Power Mosfets.

A power MOSFET, a semiconductor power device based on modern IC technology, can offer some unique characteristics: high gain with high breakdown voltage, low on-resistance in low voltage devices, and fast switching speed. In response to a fast-growing interest and the need for better understanding, modeling, and design techniques, this thesis is a study of many aspects of power MOSFETs. Analytical models of all components of on-resistance are developed for both linear and cellular source geometries. Lower on-resistance can result from cellular geometries. Calculated results agree with experimental data. Based on these models, a design procedure to achieve minimum on-resistance is proposed. The dimension of source regions should first be minimized. The spacing between source cells is then varied until the resistance is minimized. Inherent limits on the switching speeds and losses of vertical power MOSFETs due to the drain capacitance are analyzed. While the drain capacitance is a function of the drain voltage, it is shown that speeds can be calculated with constant average capacitance.
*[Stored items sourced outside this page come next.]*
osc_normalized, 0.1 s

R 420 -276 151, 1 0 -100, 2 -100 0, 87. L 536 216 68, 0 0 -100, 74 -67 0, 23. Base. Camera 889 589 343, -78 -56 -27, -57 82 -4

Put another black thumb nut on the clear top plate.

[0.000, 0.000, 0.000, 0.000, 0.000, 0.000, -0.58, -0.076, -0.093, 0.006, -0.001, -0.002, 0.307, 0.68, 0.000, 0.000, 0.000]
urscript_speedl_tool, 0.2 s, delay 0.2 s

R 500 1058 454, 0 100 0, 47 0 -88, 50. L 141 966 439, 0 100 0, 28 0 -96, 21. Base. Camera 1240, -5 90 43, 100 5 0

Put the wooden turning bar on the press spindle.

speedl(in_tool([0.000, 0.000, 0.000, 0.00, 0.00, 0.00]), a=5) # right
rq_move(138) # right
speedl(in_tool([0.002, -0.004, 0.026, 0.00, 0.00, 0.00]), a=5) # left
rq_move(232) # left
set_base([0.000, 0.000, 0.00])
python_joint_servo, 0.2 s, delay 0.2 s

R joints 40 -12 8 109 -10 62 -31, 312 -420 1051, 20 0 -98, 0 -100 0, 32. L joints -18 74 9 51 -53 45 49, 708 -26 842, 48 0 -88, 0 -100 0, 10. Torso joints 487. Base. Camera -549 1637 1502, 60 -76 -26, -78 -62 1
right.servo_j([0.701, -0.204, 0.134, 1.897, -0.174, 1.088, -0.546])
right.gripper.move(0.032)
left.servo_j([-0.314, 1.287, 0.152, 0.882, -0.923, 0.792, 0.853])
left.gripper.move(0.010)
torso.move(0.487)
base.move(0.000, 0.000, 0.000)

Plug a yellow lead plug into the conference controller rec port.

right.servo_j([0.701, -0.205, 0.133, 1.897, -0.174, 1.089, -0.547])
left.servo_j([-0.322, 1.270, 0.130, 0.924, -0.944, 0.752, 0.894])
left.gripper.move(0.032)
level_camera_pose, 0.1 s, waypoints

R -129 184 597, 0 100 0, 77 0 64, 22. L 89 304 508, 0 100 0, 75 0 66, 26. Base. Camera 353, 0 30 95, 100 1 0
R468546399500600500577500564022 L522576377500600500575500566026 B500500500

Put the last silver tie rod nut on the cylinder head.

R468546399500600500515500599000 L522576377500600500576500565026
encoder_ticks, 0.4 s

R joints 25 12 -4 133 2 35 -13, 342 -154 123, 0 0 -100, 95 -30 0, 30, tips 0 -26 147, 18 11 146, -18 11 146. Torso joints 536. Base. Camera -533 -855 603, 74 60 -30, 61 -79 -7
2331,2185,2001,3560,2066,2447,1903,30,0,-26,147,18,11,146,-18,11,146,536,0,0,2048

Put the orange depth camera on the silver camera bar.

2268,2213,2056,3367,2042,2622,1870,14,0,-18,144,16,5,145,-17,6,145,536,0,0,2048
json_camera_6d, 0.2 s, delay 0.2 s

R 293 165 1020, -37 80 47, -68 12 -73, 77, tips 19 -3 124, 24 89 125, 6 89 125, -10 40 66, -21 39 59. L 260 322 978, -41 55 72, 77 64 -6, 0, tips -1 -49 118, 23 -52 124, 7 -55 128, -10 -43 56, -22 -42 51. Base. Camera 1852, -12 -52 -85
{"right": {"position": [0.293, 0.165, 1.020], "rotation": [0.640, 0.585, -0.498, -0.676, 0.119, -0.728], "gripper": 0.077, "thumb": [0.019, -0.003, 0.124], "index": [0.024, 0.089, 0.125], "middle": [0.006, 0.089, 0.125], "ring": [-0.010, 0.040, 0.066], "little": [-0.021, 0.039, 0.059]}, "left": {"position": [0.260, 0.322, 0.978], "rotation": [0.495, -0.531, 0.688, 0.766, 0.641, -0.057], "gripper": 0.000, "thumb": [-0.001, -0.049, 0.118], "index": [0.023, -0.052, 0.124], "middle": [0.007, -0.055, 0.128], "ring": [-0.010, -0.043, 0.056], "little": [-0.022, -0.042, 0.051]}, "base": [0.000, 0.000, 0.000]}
The per-cycle switching loss is similarly analyzed. Graphs of speeds and switching losses are presented as design aids. A model for the phenomenon of second breakdown in vertical power MOSFETs involving the avalanche multiplication of the channel current, the parasitic bipolar transistor, and the MOS body bias effect is proposed. This model is compared with experiments on four-terminal V-groove test devices in which the base can be accessed independently. Good agreement is achieved between calculated and measured boundaries of the safe operating area. A novel structure of power MOSFETs is proposed for low voltage applications where the on-resistance is the main concern. Theoretical analysis shows that this structure can result in many times smaller on-resistance than conventional structures. A fabrication procedure is proposed. The critical step, i.e., the deep vertical etching of silicon, has not yet been developed.